The pair first started their YouTube channel to provide an anti-war perspective they felt wasn't covered by the news media.

"It sounds a bit silly now but when we released the North Korea video around 2017, we were genuinely scared there was going to be a war," Vulovic says.

Apollonov says this line of thinking is still a big part of their channel.

"You hear all this propaganda about other countries like China or North Korea and a lot of it is our mainstream media trying to push for something that doesn't have to happen. If you ask random people, they think those countries are mindlessly going to bomb Australia," he says.

"If a country is going to kill thousands of people from another country, there's no reason to do that, it's always bad."

In the 2017 offering, Apollonov and Vulovic get haircuts (but not state-sanctioned ones) and show candid shots of locals having fun dancing, doing karaoke and splashing around a water park.

Vulovic says this is how YouTube can create change.

"Culturally, there's this embrace of leftism I haven't seen in a long time - for young people, it's kind of cool to talk about socialism but then no one's actually doing anything in terms of government around the world.

"If there's a wider base of people who understand each other, then politicians making decisions have to contend with the fact there are more people who believe in something. There's more people who are upset about war."

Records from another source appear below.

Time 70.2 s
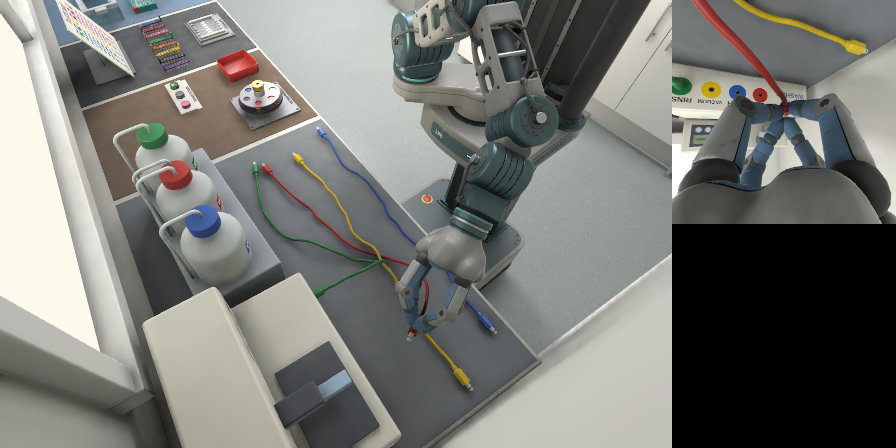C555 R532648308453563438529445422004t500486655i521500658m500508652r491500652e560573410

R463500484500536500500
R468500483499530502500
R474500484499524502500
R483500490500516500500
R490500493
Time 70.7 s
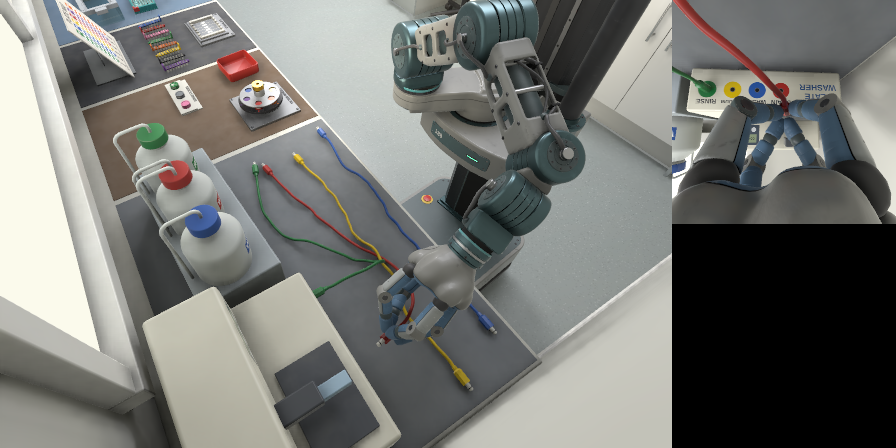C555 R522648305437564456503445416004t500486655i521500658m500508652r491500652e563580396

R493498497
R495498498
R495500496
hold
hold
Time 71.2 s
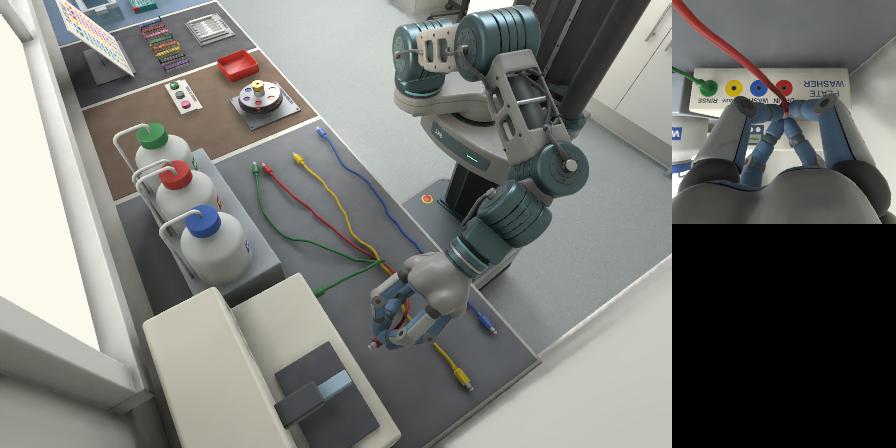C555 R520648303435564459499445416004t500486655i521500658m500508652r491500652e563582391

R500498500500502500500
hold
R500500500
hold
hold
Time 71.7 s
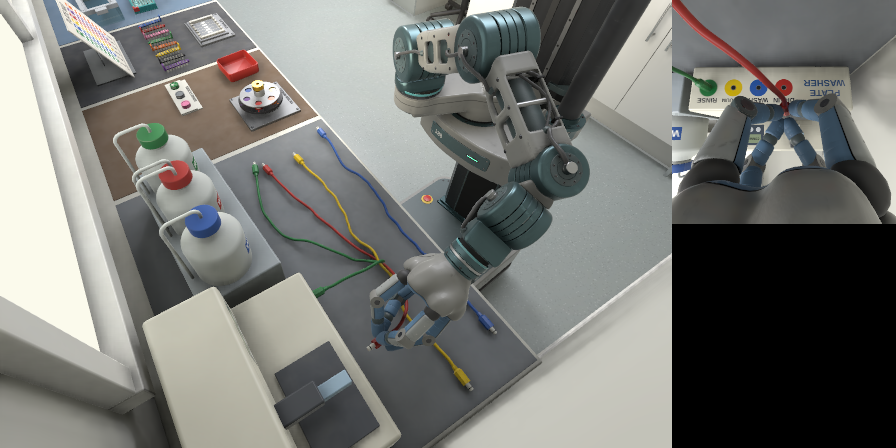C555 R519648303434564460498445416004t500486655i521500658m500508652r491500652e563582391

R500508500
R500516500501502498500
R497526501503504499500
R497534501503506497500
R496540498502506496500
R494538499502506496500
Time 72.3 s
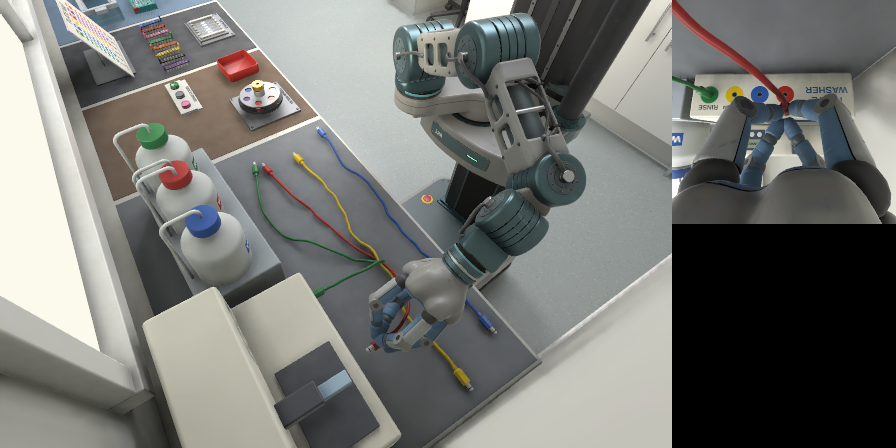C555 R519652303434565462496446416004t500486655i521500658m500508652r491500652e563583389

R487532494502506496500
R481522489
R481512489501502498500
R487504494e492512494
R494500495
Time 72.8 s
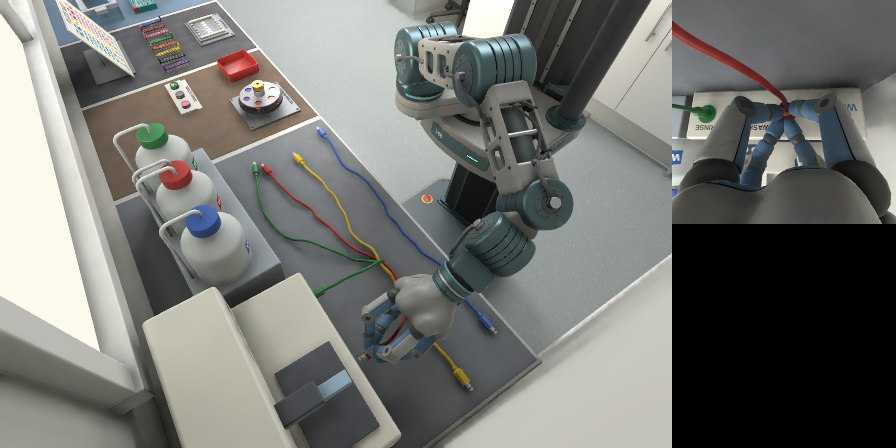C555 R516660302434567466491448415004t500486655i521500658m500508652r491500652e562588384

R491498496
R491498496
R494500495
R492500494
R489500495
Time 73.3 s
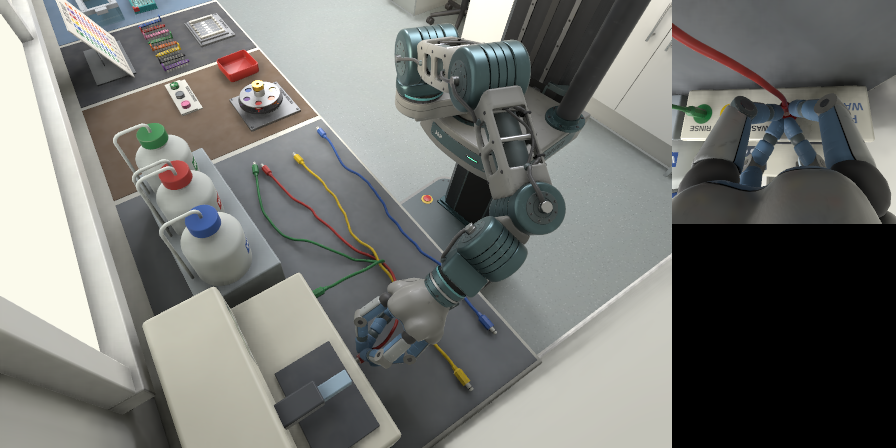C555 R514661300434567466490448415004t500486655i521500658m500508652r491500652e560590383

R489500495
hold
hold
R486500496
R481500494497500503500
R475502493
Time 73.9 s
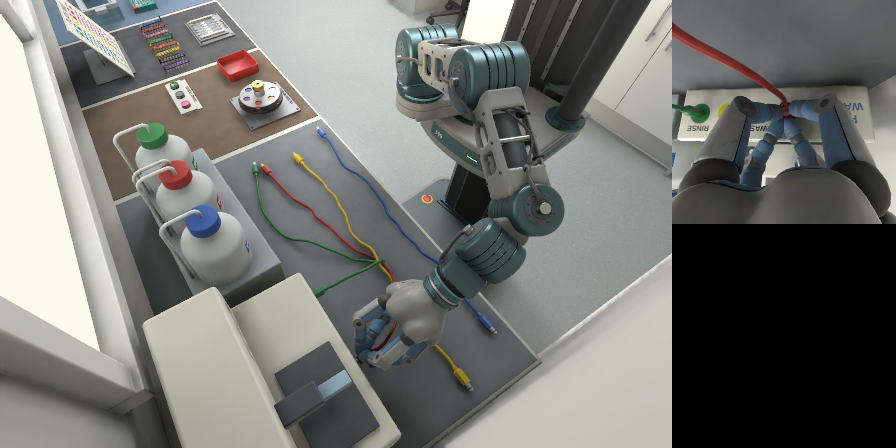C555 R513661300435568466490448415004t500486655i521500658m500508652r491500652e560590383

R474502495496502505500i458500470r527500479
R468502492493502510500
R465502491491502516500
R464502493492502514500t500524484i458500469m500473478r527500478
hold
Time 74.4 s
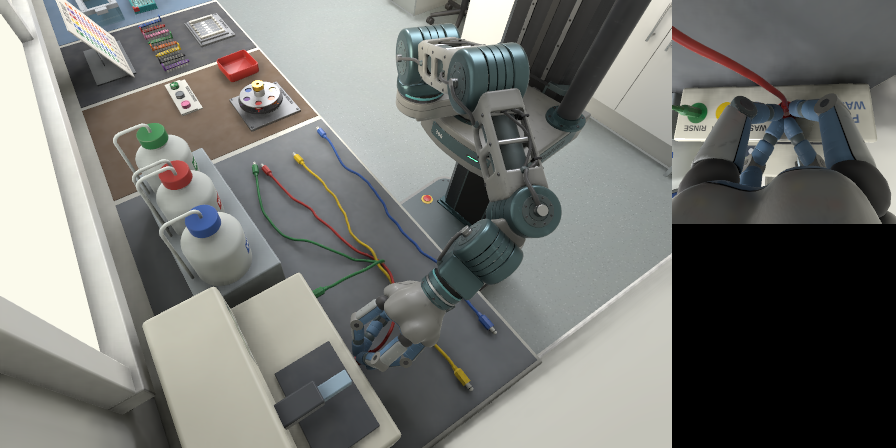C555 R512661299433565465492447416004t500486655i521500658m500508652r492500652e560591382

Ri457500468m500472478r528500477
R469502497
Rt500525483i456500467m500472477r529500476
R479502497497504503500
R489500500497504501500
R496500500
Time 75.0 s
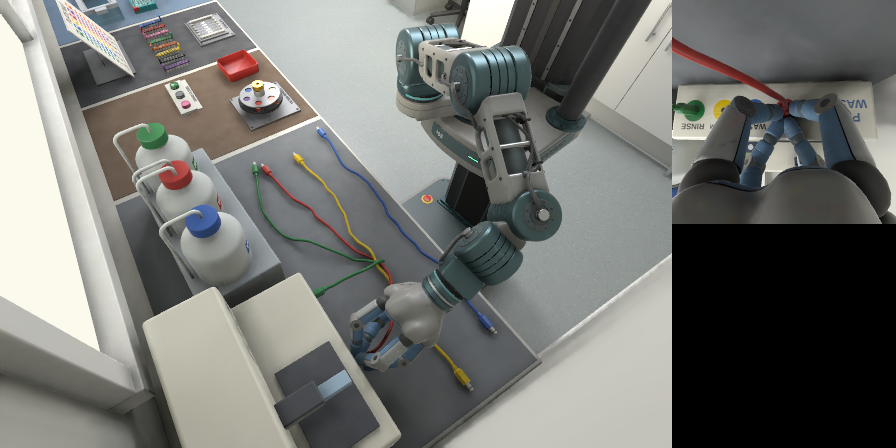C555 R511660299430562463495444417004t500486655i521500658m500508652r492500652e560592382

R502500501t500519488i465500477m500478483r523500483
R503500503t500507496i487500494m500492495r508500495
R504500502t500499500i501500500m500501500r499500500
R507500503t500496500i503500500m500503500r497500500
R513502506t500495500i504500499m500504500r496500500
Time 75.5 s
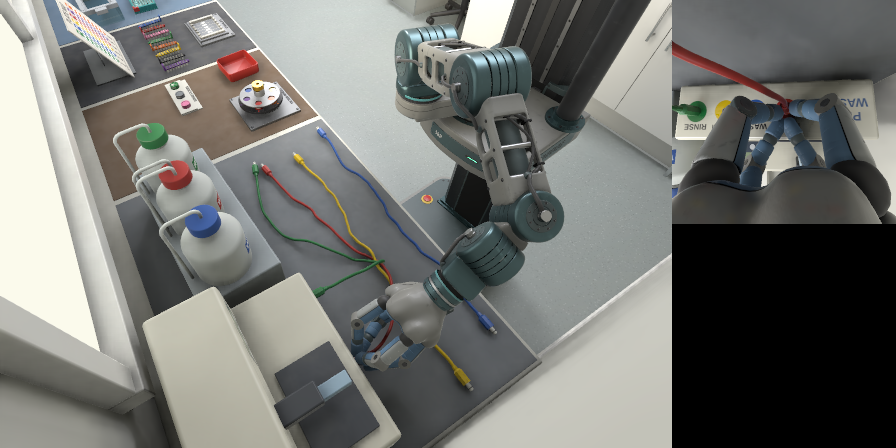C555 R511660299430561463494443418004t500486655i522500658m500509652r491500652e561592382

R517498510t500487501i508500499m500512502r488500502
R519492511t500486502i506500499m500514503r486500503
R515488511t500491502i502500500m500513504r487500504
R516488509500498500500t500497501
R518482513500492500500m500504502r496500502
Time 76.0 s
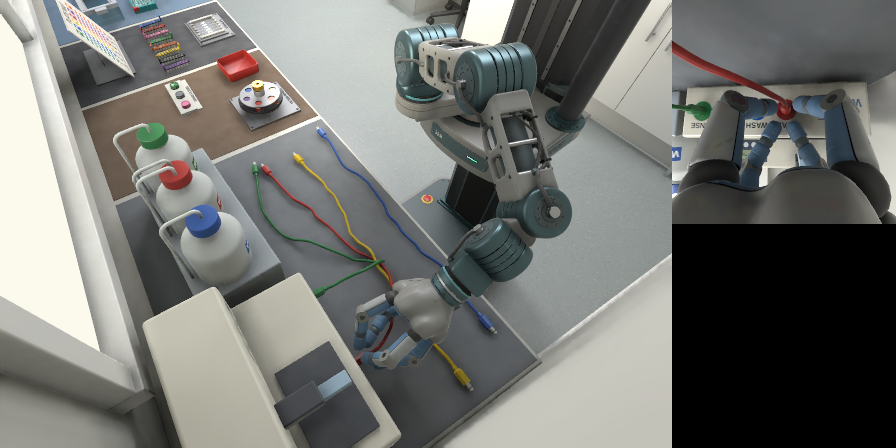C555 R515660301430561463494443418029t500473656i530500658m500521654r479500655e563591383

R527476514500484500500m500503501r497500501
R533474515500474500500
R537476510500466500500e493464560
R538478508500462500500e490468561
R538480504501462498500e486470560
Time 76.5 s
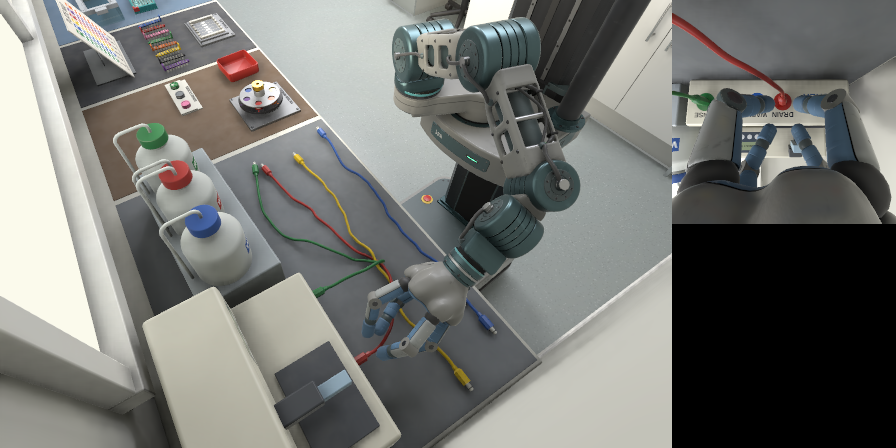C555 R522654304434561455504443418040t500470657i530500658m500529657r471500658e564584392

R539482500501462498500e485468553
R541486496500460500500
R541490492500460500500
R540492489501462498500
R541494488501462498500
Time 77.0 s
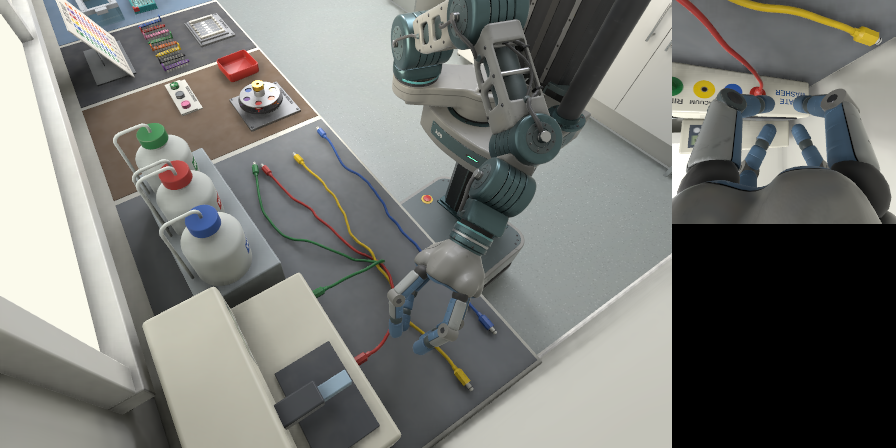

Despite their pacifist convictions, both men have had run-ins with the law.

They've been banned for life from Star Entertainment Group casinos after exposing the company in 2021 for ignoring pandemic restrictions, with Apollonov permitted entry to its Sydney premises despite a high fever and Vulovic admitted in a hospital gown.

Earlier this year, police turned up at Apollonov's mother's home in search of a supersonic tampon gun he made five years ago.

"They proceeded to search my garage but my mum was so hospitable, she was like, 'I'm not hiding for Alex when he keeps making these stupid things'," Apollonov says.

But these brief encounters won't stop them, with plans to sneak into sweatshops and build powerful exoskeletons currently in the works.

"There's a limit to what you can do as a content creator. You're not really going to be making big changes but I try to point towards ways people can use their work or money," Vulovic says.